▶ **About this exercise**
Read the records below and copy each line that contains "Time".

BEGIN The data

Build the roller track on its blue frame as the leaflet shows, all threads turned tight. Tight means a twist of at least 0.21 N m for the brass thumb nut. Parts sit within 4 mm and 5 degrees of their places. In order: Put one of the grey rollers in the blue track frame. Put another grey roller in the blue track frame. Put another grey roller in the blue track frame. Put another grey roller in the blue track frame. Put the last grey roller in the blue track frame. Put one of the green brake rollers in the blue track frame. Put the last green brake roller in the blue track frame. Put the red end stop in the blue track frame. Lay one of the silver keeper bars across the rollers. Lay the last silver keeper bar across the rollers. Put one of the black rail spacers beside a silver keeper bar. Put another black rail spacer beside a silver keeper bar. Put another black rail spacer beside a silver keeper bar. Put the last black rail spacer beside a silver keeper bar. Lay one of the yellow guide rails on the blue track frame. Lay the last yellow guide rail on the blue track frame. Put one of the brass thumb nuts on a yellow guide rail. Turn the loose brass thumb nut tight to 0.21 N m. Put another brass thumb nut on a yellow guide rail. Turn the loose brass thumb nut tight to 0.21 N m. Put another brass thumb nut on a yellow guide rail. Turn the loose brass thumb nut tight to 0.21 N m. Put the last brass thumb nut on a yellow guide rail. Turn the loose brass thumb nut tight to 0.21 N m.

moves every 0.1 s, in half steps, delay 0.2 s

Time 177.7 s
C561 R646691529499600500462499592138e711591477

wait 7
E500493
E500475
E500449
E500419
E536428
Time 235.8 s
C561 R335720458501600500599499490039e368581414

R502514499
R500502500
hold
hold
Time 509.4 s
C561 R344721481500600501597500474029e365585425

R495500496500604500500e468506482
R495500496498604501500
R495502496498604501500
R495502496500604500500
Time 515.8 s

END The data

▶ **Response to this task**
Time 177.7 s
Time 235.8 s
Time 509.4 s
Time 515.8 s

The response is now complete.